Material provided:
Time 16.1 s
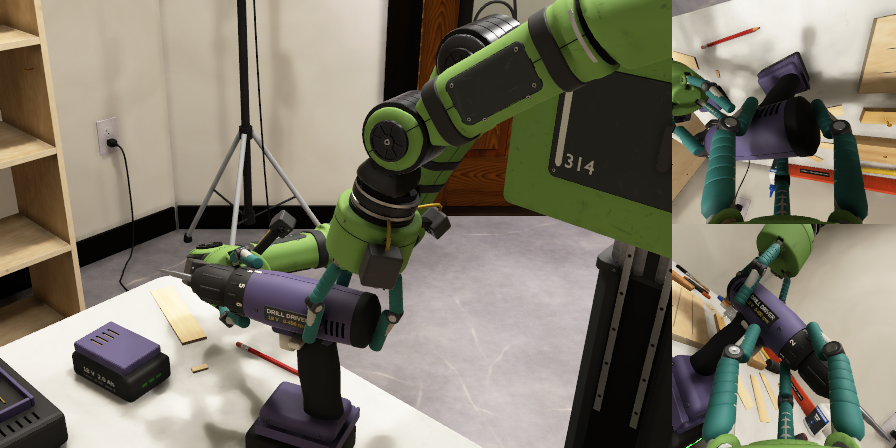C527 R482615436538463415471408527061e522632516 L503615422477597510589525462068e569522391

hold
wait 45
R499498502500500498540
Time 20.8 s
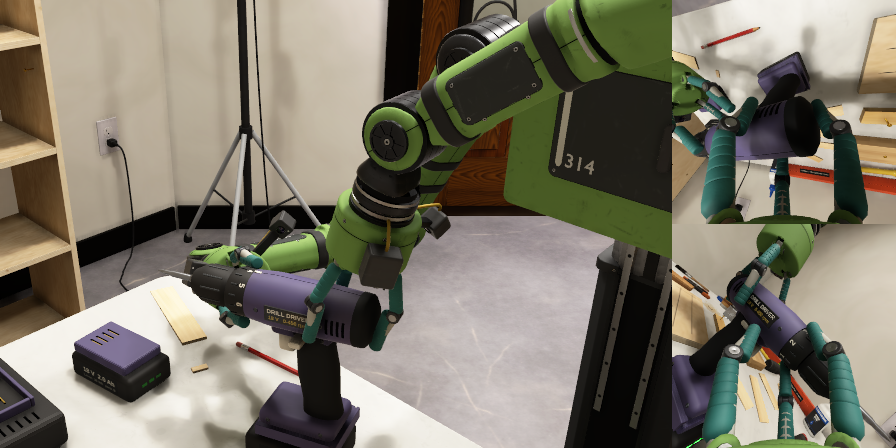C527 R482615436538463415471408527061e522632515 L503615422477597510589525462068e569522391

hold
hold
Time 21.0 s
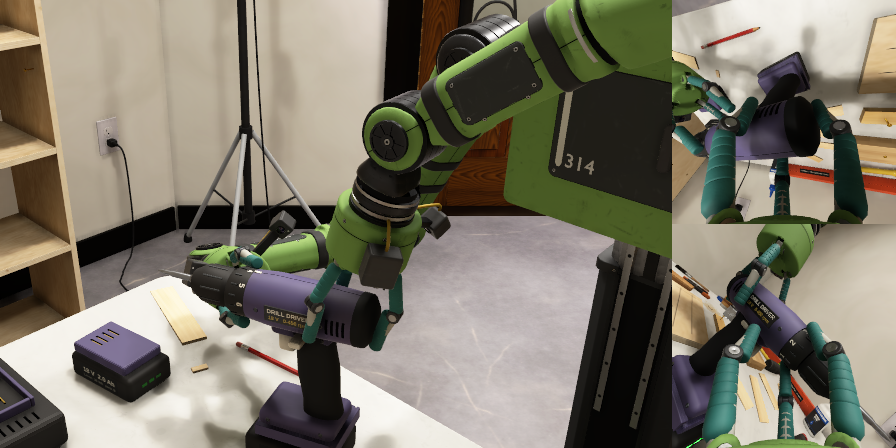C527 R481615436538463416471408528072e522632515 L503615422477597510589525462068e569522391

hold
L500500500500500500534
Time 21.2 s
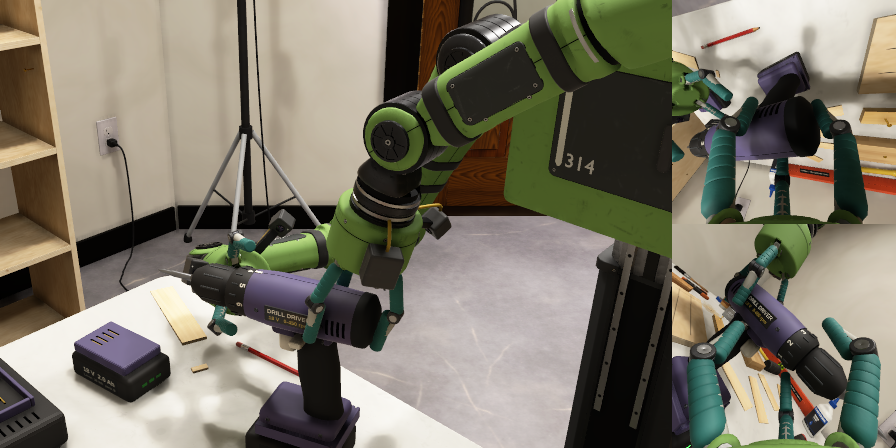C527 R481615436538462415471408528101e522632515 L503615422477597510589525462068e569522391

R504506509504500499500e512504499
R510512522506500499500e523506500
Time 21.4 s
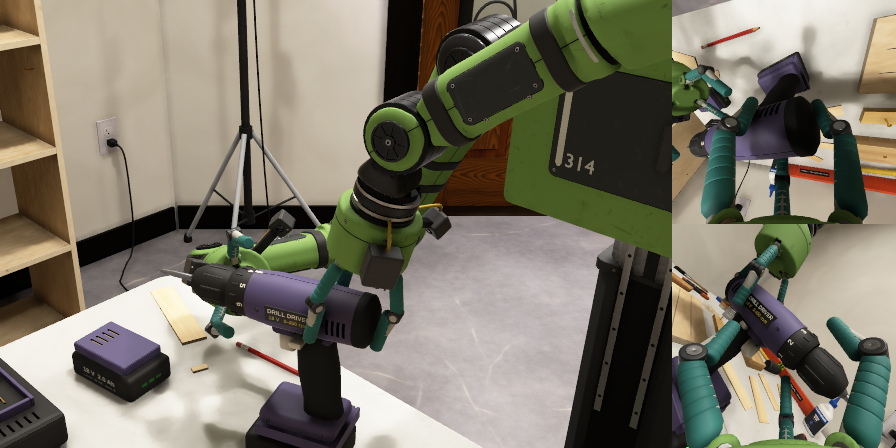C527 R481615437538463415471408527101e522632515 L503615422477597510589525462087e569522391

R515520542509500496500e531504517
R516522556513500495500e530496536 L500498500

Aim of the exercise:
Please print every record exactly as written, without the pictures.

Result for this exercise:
Time 16.1 s
C527 R482615436538463415471408527061e522632516 L503615422477597510589525462068e569522391

hold
wait 45
R499498502500500498540
Time 20.8 s
C527 R482615436538463415471408527061e522632515 L503615422477597510589525462068e569522391

hold
hold
Time 21.0 s
C527 R481615436538463416471408528072e522632515 L503615422477597510589525462068e569522391

hold
L500500500500500500534
Time 21.2 s
C527 R481615436538462415471408528101e522632515 L503615422477597510589525462068e569522391

R504506509504500499500e512504499
R510512522506500499500e523506500
Time 21.4 s
C527 R481615437538463415471408527101e522632515 L503615422477597510589525462087e569522391

R515520542509500496500e531504517
R516522556513500495500e530496536 L500498500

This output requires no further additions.